Carla Vianna, Daily Business Review
February 4, 2016
As of January, more than 13,000 newly built condominium units have sold in South Florida since mid-2011, which represents more than three-quarters of the total units built or currently in the pipeline.
The latest figures released by ISG World, a real estate sales and marketing firm that tracks the sales activity of new residential projects east of Interstate 95 in the Miami and Fort Lauderdale areas, point to healthy absorption over the last five years.
But only 302 units were sold since the firm’s last report was released in September, down from 537 sales recorded in the third quarter and 800 units in the second quarter.
Miami luxury condo sales decreased nearly 15 percent in the third quarter from the same period in 2014, according to the Miami Association of Realtors.
But as sales began to lag, the South Florida real estate community is careful to stay away from phrases like “housing bubble” and “market crash.”
Instead, Jim Fried, managing director at Aztec Group Inc., said the more appropriate way to describe the sales slowdown is “a soft landing.” He followed that with, “It’s all going to be OK.”
“It always comes back to fundamentals,” the real estate investment banker said. “Right now, the fundamentals are still strong, even though the Latin American buyer has pulled back. The circumstances are such that’s it’s going to come back for the American buyers.”

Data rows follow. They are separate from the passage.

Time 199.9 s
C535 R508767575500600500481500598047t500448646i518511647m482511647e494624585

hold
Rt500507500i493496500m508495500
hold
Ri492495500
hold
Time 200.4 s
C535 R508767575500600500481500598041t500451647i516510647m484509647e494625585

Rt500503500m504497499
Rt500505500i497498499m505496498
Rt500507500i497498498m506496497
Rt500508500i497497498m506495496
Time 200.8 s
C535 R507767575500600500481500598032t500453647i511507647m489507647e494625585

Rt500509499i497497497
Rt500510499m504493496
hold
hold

Last year’s record-breaking residential deal in Miami-Dade County — the sale of the $60 million Faena House penthouse in Miami Beach — involved a U.S. hedge fund buyer.
If Fried is right and the U.S. buyer will fill the void left by international buyers, then they’ll most likely come from California or Texas. In November, the top five states searching the Miami Association of Realtors website were California, Texas, Georgia, New York and Virginia.

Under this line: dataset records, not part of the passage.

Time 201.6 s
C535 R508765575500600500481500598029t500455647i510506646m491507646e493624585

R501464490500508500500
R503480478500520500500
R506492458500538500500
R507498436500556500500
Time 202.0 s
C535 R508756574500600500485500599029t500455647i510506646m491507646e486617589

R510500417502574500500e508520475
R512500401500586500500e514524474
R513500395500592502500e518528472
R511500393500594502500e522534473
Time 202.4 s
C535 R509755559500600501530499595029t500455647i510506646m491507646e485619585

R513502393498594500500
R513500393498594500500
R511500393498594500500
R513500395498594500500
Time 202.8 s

The devaluation of foreign currencies against the U.S. dollar won’t fully chase out deep-pocketed South American buyers, who look at South Florida’s luxury condo market as “safety deposits in the sky,” said Luis Flores, an Arnstein & Lehr partner who chairs the law firm’s Florida commercial real estate practice group. “Those high-net-worth individuals are still out there looking for opportunities to park their capital regardless of the strength of the dollar.”

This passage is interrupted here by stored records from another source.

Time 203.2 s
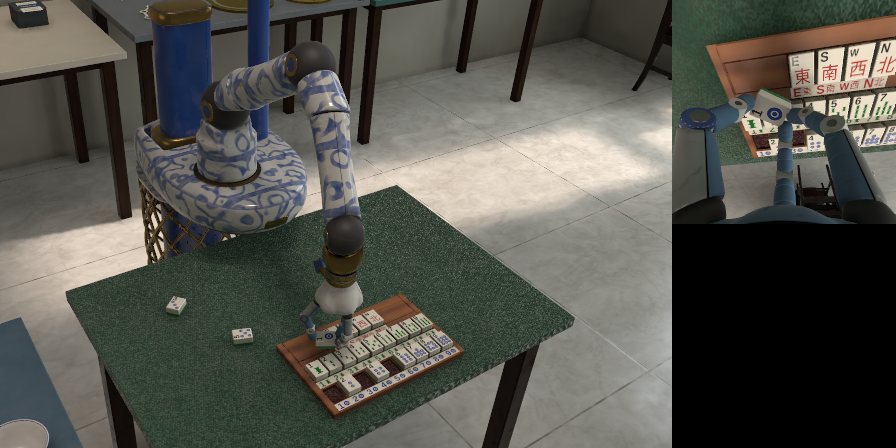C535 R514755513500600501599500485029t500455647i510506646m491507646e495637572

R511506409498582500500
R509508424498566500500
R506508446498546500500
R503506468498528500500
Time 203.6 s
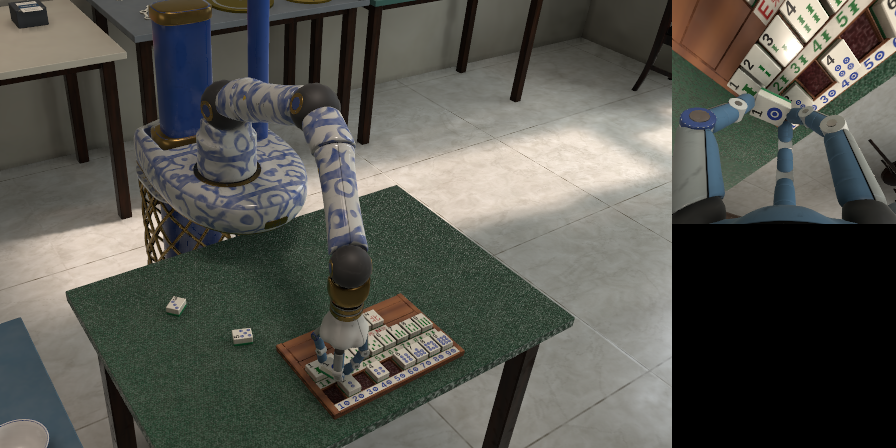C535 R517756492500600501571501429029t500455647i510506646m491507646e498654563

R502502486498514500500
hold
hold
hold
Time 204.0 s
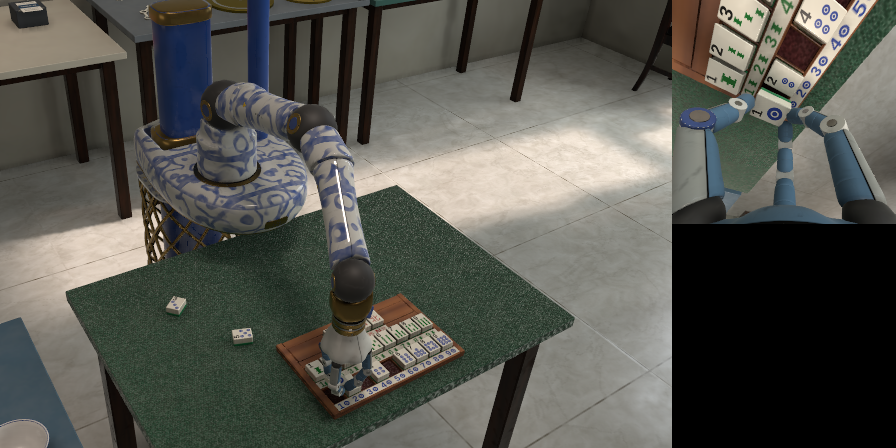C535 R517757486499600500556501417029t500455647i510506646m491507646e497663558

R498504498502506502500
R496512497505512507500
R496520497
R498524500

New condo project announcements are still expected this year, but they will most likely have longer development periods, he said. Developers will take longer to reach the sales threshold needed to secure a construction loan, pushing back groundbreakings.
“We will not see any new developers enter this market in the next year — only existing developers that have a stronghold in the market,” Flores said.
Different Feel
A few construction loans have already flown in this year: $91.2 million for Terra Group’s Eighty Seven Park in Miami Beach’s North Beach neighborhood, $37.8 million for a multifamily project in West Miami and $14.3 million for Sobel Co.’s Galleria Lofts in Fort Lauderdale.
Neil Fairman, founder and president of the Plaza Group, which is co-developing the Marina Palms Yacht Club & Residences, concedes the project has lost the sales momentum it had during the last two years.
“It’s possibly slowed down maybe 30 percent from where it was previously,” he said.
The North Miami Beach project is comprised of 468 residences in two towers accompanied by a 112-slip marina. The first tower is completed and mostly sold, and the second, which will deliver in about a year, is 80 percent sold. Plaza Group is already surveying the market for new property. But Fairman said he’s “not sure whether we will develop during this cycle or the next cycle.”
Fairman, who has firsthand experience with the previous market plunge, said he could “feel the impending doom” of 2007 creeping up behind the Hollywood Beach high-rise his development company completed that year.
“I do not feel that way right now, even if there is a slowdown,” he said.